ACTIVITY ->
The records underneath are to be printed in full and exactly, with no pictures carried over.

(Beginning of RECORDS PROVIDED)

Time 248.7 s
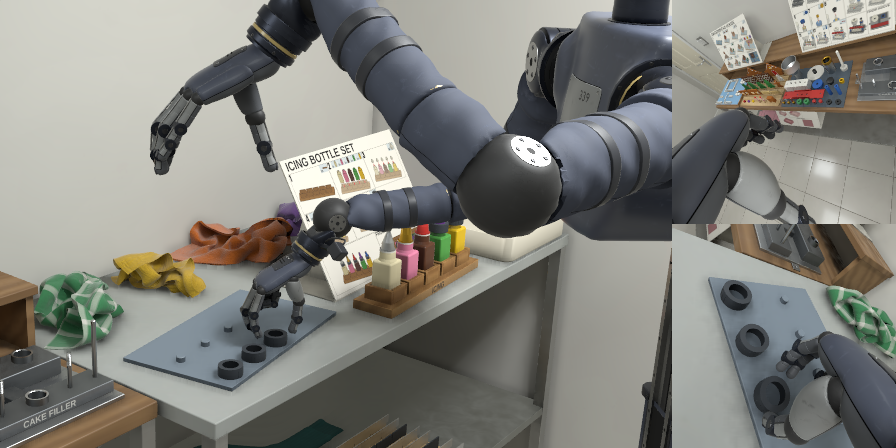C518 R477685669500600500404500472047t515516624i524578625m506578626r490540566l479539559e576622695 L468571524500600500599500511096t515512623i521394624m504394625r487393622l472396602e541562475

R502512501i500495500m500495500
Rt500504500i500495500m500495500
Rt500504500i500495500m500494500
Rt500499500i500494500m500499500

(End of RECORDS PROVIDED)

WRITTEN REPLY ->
Time 248.7 s
C518 R477685669500600500404500472047t515516624i524578625m506578626r490540566l479539559e576622695 L468571524500600500599500511096t515512623i521394624m504394625r487393622l472396602e541562475

R502512501i500495500m500495500
Rt500504500i500495500m500495500
Rt500504500i500495500m500494500
Rt500499500i500494500m500499500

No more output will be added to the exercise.